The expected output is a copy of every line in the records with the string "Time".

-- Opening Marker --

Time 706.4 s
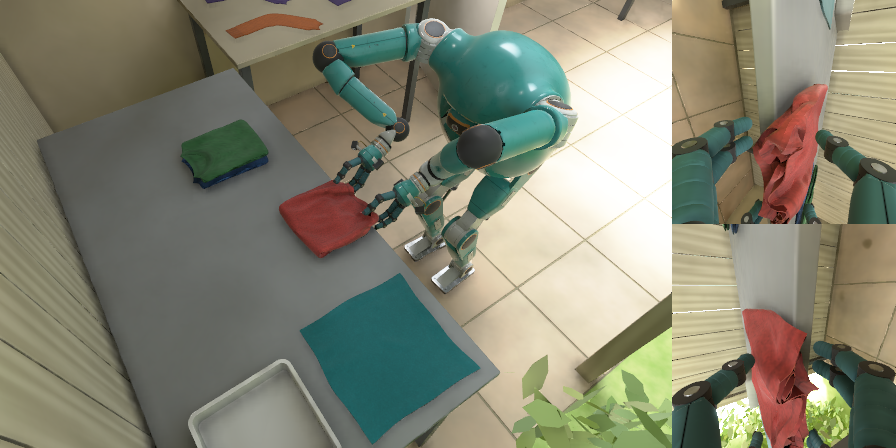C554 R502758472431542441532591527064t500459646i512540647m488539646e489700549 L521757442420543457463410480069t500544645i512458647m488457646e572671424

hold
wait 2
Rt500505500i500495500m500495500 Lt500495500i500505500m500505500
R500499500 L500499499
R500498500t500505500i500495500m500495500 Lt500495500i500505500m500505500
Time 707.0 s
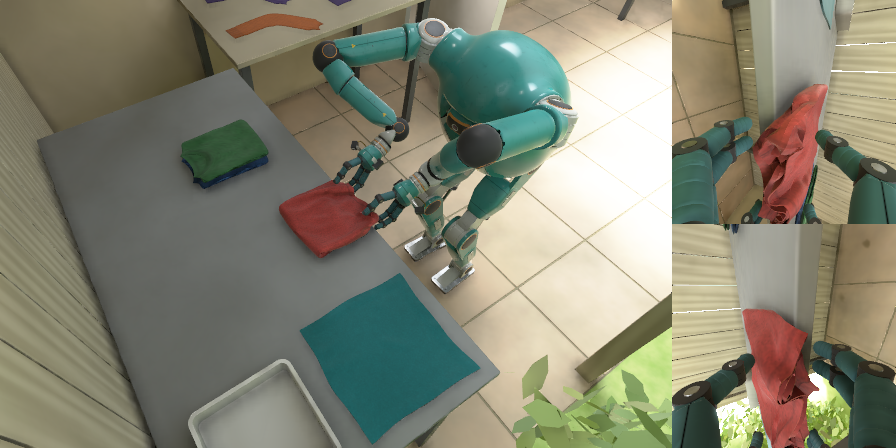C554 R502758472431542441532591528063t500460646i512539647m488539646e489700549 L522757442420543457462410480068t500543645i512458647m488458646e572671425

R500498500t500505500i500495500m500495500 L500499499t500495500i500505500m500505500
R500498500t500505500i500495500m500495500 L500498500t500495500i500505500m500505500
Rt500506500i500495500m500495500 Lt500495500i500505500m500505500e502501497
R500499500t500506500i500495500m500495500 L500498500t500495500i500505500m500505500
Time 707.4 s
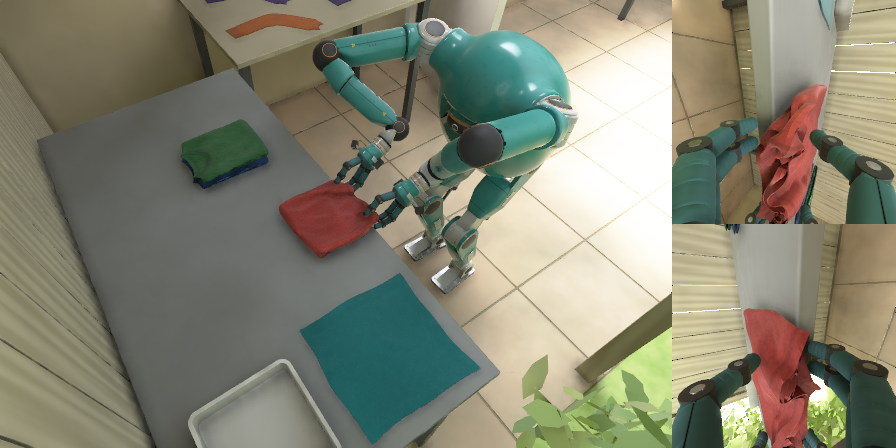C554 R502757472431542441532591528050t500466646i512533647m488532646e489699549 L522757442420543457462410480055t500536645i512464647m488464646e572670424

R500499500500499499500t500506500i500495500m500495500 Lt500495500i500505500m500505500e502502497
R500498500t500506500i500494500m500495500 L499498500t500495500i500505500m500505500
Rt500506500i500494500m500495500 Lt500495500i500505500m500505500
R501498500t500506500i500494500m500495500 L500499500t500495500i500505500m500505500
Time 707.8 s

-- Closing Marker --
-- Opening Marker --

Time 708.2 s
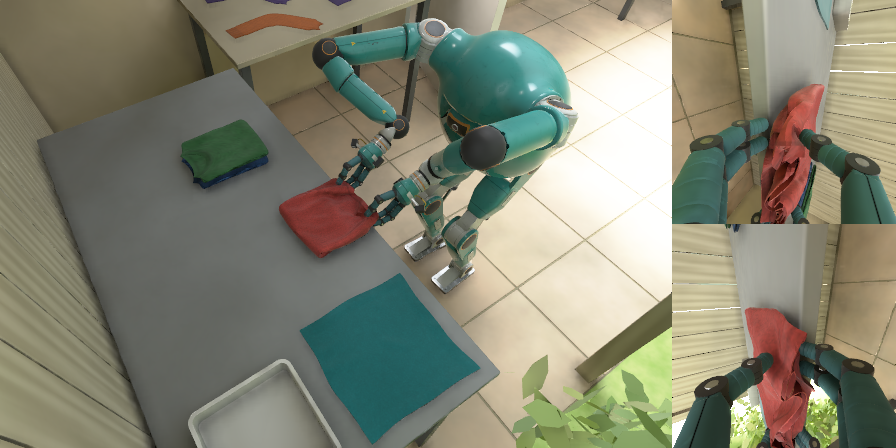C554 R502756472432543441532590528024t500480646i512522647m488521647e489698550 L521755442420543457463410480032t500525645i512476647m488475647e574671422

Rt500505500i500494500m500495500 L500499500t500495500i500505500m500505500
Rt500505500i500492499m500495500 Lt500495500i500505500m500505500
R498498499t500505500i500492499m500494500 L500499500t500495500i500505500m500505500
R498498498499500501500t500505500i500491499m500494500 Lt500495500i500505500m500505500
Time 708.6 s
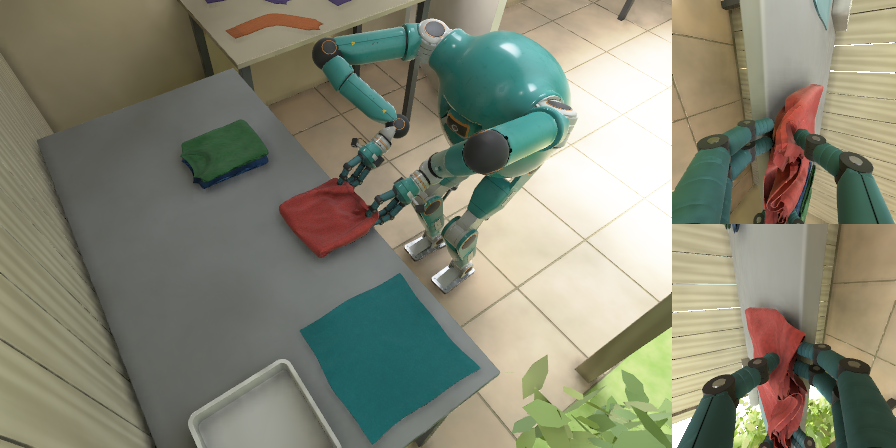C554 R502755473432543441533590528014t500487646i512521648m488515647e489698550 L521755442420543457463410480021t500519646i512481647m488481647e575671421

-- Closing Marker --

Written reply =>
Time 706.4 s
Time 707.0 s
Time 707.4 s
Time 707.8 s
Time 708.2 s
Time 708.6 s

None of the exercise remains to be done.